Si, en efecto, y tal y como refleja la «Power 100», el mundo del arte ha girado bruscamente hacia lo social como consecuencia de una transformación radical de su estructura interna, estaremos de enhorabuena y nos encontraremos ante una revolución sin precedentes que afectará a cada uno de los sectores que lo conforman. Pero seamos cautos e introduzcamos un elemento de relativización que nos permita comprender esta brusca basculación de los intereses. No nos encontramos ante un año cualquiera. En primer lugar, la violencia policial en Estados Unidos se ha visualizado más que nunca tras el asesinato de George Floyd; circunstancia que ha motivado un estado conciencia y de sensibilidad acerca de la problemática del racismo como hacía tiempo que no se percibía.
Y, además, está la Covid-19. Los estragos de la pandemia han ocasionado que las ferias de arte, bienales y la programación de los museos se hayan clausurado, interrumpido o pospuesto. Más allá del mercado elitista de las casas de subastas, la compra-venta de arte ha descendido en términos jamás vistos. Debido a ello, 2020 ha estado carente de exposiciones relevantes que otorgaran especial protagonismo e influencia a un artista específico; no se han desarrollado proyectos curatoriales de envergadura que encumbraran a comisarios todopoderosos; la ascendencia de los museos ha decaído; las galerías viven sus peores momentos como creadoras de tendencia; y el mundo del coleccionismo sufre la misma depresión que el resto de esferas del mundo del arte.

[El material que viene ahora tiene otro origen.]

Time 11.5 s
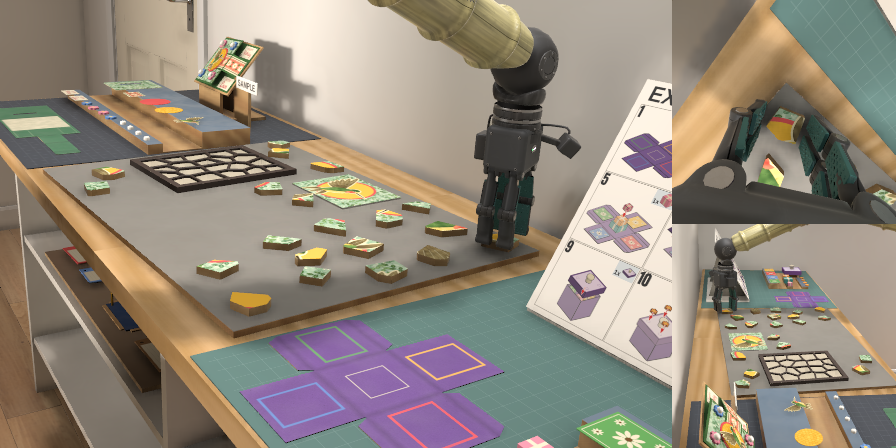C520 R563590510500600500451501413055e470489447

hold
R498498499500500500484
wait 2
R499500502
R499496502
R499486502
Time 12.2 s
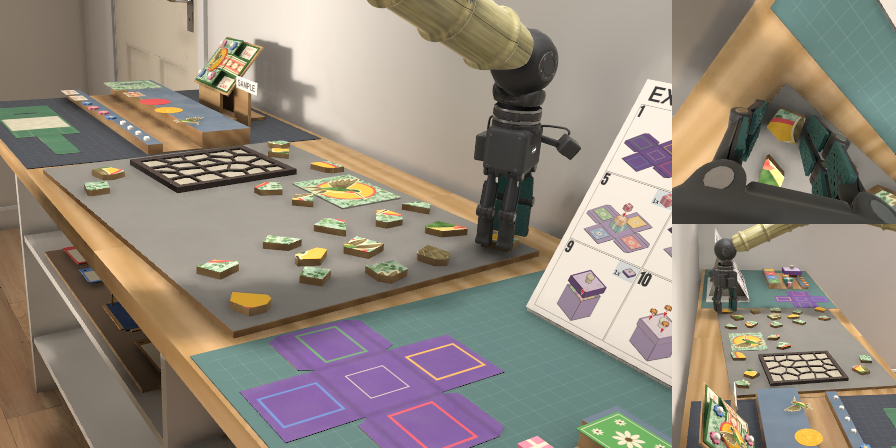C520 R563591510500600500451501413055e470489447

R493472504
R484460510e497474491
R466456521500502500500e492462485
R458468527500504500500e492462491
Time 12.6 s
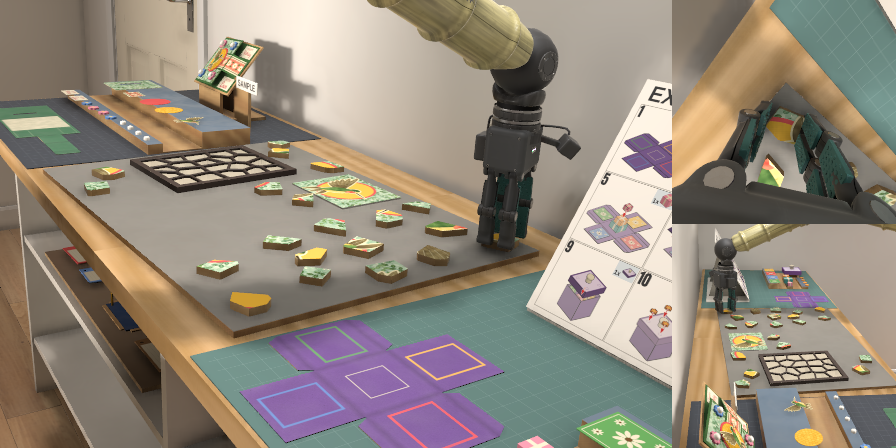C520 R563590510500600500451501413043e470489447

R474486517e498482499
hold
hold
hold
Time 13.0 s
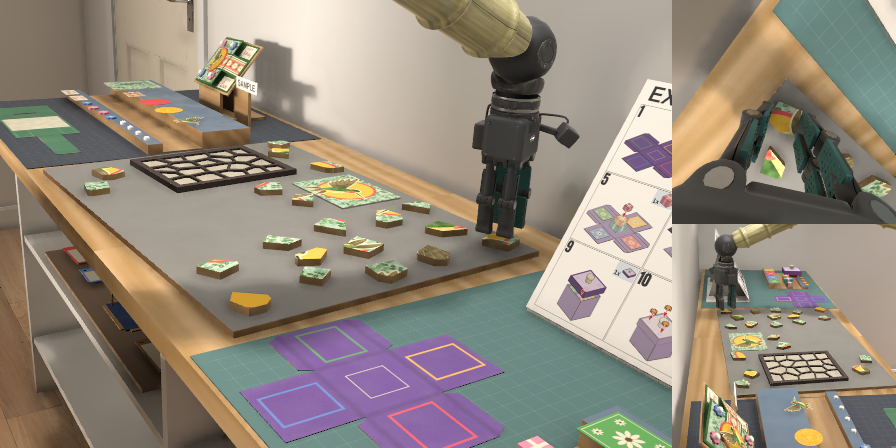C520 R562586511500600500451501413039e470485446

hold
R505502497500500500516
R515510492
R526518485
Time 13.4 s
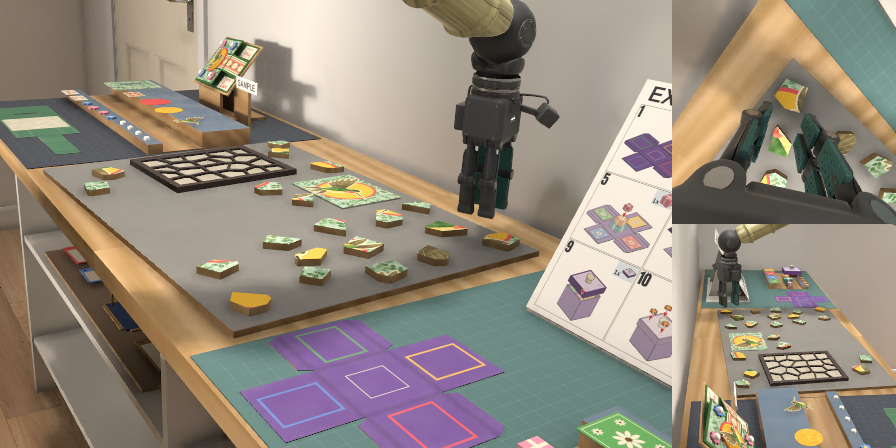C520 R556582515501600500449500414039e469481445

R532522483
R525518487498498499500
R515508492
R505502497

Es entendible, por tanto, que todos aquellos nombres que, año tras año y por mor de los grandes eventos organizados, ocupaban posiciones preferentes en la lista de los «Power 100» se encuentren este año ausentes, y que, en buena lógica, la actualidad social haya adquirido un protagonismo hasta ahora inédito. Habrá que esperar a la lista de 2021 para comprobar si el vuelco de este año se confirma, o si, por el contrario, todo ha sido un espejismo. Pero de lo que no cabe duda es que, suceda lo que suceda en entregas venideras, esta «Power 100» constituye el suceso más transgresor y de envergadura política de cuantos han sucedido en el mundo del arte durante los últimos años. De ratificarse dicho «giro social», el «año Covid» no solo habrá partido en dos nuestras vidas, sino también el relato del mundo del arte.